Bendera Bulan Bintang dan Suara Mualem
JAKARTA – Tren pengibaran bendera bulan bintang kembali mencuat di berbagai platform media sosial. Fenomena ini membangkitkan diskusi publik mengenai simbol identitas Aceh dan batasan regulasi yang berlaku. Menanggapi hal tersebut, Gubernur Aceh Muzakir Manaf atau yang akrab disapa Mualem, memberikan tanggapan yang cenderung menyejukkan.
“Kita mengimbau tidak menaikkan,” kata Mualem dilansir detikSumut, Rabu (19/11/2025).
Namun, di sisi lain, Mualem juga tidak bersikap keras terhadap fenomena tersebut. Ia merespons dengan santai, seolah memahami bahwa tindakan itu dilakukan sebagian warga sebagai bagian dari ekspresi sosial dan kebudayaan.
“Tapi ya lah untuk aneuk (anak) muda sige-ge ken hana peu (sesekali kan nggak apa-apa),” jelasnya.
Pernyataan tersebut menjadi sorotan karena menunjukkan pendekatan persuasif dari pemerintah daerah, alih-alih penindakan. Pengibaran bendera bulan bintang disebut kerap terjadi pada acara-acara keagamaan dan kebudayaan, seperti maulid Nabi di sejumlah desa di Aceh. Bendera itu dikibarkan di tiang kayu pada lokasi acara, sebagai simbol kebanggaan sejarah dan identitas masyarakat setempat.
Secara legal, bendera bulan bintang pernah disahkan sebagai Bendera Aceh melalui Qanun Aceh Nomor 3 Tahun 2013 tentang Bendera dan Lambang Aceh. Qanun tersebut menjadi dasar hukum bagi sebagian masyarakat untuk tetap menganggap bendera ini sah digunakan sebagai simbol daerah. Namun, pemerintah pusat tidak menyetujui penerapan bendera tersebut karena dianggap memiliki kemiripan historis dengan bendera Gerakan Aceh Merdeka (GAM), organisasi yang terlibat konflik masa lalu.

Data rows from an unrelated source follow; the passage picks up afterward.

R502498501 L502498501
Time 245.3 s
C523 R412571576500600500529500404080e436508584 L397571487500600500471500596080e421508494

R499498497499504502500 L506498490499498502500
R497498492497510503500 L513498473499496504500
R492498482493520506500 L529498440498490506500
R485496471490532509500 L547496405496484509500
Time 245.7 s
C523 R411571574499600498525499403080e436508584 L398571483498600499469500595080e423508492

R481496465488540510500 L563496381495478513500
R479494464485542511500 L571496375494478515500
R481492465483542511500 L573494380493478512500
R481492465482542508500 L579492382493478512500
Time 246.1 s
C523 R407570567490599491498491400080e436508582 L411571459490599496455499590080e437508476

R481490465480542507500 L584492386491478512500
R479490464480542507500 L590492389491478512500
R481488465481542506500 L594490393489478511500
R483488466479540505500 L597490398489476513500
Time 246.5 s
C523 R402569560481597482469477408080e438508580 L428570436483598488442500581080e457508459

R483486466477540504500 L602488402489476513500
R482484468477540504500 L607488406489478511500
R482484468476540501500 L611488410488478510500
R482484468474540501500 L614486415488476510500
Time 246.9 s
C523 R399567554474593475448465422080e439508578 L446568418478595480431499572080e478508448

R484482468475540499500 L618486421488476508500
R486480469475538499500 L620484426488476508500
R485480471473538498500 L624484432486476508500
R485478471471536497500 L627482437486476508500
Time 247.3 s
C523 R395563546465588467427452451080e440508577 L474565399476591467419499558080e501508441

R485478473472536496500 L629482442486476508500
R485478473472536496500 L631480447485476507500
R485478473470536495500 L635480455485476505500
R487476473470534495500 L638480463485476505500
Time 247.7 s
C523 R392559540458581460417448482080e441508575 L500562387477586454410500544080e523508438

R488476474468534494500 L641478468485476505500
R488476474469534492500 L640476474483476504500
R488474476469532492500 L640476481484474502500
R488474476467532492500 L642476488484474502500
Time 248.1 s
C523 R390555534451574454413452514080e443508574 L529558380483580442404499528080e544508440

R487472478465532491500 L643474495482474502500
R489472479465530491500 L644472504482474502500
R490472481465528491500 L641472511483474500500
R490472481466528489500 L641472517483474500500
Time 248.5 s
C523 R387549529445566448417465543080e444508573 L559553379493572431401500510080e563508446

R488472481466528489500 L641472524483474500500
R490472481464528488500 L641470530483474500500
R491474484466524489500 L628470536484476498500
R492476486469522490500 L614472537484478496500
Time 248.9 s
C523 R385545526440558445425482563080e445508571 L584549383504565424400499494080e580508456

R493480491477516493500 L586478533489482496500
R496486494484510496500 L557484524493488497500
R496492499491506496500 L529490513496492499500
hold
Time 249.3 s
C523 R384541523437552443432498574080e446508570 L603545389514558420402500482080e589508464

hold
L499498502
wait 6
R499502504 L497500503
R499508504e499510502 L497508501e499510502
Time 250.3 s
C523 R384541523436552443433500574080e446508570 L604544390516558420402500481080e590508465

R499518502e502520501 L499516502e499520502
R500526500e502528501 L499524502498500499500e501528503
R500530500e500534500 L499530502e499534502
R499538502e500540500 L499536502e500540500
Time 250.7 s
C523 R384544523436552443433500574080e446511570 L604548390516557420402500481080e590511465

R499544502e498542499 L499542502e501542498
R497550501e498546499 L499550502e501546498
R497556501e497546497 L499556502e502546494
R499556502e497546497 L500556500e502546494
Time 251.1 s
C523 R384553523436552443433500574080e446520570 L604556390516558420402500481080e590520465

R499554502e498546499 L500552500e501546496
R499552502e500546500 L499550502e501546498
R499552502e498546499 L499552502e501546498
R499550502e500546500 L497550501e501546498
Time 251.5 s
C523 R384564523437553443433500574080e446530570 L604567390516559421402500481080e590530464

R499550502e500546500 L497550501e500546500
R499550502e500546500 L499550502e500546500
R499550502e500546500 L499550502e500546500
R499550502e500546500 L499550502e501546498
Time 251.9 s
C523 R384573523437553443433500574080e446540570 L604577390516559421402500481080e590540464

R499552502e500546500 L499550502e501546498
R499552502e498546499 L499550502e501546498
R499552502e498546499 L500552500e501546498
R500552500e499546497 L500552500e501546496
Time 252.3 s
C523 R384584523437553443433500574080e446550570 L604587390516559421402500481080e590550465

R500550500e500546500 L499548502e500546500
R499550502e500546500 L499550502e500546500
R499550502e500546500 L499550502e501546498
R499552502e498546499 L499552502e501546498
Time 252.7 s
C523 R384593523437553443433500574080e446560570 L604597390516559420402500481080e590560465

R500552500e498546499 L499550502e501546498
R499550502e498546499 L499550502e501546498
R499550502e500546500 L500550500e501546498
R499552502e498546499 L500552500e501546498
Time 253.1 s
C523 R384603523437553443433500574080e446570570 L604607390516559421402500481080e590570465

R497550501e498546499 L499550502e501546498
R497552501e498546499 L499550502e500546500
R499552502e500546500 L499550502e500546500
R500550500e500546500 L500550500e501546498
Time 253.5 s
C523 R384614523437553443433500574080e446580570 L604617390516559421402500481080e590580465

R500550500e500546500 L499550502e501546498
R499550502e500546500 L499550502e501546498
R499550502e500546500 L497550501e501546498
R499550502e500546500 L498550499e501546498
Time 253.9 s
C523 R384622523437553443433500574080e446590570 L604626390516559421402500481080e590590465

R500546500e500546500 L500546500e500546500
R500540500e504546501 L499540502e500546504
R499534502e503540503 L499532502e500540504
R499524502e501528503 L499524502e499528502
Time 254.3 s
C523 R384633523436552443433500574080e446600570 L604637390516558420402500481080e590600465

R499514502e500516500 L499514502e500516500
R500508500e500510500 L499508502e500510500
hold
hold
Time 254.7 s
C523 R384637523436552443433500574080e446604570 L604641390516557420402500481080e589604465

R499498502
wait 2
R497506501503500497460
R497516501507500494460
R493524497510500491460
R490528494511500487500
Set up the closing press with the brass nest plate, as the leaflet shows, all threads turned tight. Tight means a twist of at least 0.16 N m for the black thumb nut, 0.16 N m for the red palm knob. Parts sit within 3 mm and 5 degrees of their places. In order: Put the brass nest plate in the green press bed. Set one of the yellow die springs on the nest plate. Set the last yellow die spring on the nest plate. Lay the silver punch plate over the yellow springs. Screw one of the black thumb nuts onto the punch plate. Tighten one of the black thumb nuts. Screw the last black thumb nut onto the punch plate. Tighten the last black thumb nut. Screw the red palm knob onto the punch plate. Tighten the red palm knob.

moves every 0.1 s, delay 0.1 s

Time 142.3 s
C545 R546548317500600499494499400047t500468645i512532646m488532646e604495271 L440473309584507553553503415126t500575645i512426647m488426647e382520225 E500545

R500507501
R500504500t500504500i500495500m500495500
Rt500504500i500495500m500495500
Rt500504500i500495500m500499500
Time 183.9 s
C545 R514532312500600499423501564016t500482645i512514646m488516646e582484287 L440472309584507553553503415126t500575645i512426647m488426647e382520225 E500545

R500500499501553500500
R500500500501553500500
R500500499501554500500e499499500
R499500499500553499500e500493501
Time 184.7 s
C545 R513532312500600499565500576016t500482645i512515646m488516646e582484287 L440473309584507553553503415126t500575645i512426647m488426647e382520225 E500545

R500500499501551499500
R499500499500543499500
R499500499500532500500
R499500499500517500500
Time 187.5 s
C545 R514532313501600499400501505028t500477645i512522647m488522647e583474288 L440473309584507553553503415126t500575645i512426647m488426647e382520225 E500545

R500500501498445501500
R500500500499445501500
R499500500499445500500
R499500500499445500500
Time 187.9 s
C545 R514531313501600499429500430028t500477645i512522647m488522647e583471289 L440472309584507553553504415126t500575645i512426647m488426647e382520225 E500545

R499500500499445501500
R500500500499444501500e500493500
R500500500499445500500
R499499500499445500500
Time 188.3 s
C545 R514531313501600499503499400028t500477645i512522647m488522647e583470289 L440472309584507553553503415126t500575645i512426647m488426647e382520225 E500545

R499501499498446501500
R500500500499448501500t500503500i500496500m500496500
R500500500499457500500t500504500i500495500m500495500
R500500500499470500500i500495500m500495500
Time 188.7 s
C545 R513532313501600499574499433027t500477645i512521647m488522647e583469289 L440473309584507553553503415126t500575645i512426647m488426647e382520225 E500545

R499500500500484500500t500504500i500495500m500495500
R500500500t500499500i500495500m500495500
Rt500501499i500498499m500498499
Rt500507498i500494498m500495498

Meskipun status hukumnya masih menjadi perdebatan antara pemerintah pusat dan daerah, sebagian warga menilai bendera bulan bintang sebagai bagian dari warisan sejarah Aceh, bukan simbol politik. Bendera berwarna merah dengan garis hitam dan putih ini memang pernah digunakan sebagai bendera GAM ketika Aceh masih berkonflik. Namun kini, sebagian masyarakat melihatnya lebih sebagai representasi identitas budaya Aceh.
Situasi ini akhirnya menciptakan dilema tersendiri, antara menjaga semangat lokal dan kepatuhan terhadap aturan nasional. Pemerintah daerah pun mengambil posisi tengah, mengimbau masyarakat untuk tidak mengibarkan bendera tersebut secara resmi, tetapi tetap berupaya menjaga suasana damai dan kondusif.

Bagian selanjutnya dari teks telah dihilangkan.